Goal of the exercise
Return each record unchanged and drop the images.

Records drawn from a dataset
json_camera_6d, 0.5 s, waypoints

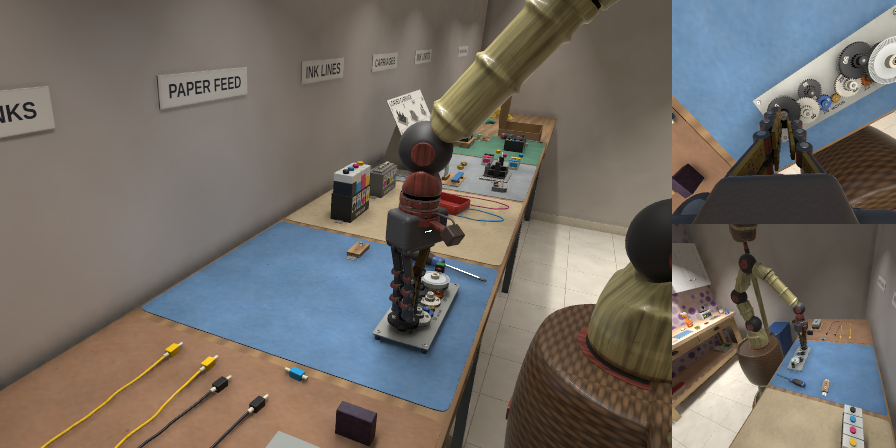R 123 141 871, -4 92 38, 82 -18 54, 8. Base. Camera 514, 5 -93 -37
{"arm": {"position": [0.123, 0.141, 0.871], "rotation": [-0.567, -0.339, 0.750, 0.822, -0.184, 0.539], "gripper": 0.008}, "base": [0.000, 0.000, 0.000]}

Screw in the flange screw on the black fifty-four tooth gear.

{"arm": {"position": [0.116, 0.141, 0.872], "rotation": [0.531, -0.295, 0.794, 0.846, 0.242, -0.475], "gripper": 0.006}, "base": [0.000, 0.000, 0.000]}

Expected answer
json_camera_6d, 0.5 s, waypoints

R 123 141 871, -4 92 38, 82 -18 54, 8. Base. Camera 514, 5 -93 -37
{"arm": {"position": [0.123, 0.141, 0.871], "rotation": [-0.567, -0.339, 0.750, 0.822, -0.184, 0.539], "gripper": 0.008}, "base": [0.000, 0.000, 0.000]}

Screw in the flange screw on the black fifty-four tooth gear.

{"arm": {"position": [0.116, 0.141, 0.872], "rotation": [0.531, -0.295, 0.794, 0.846, 0.242, -0.475], "gripper": 0.006}, "base": [0.000, 0.000, 0.000]}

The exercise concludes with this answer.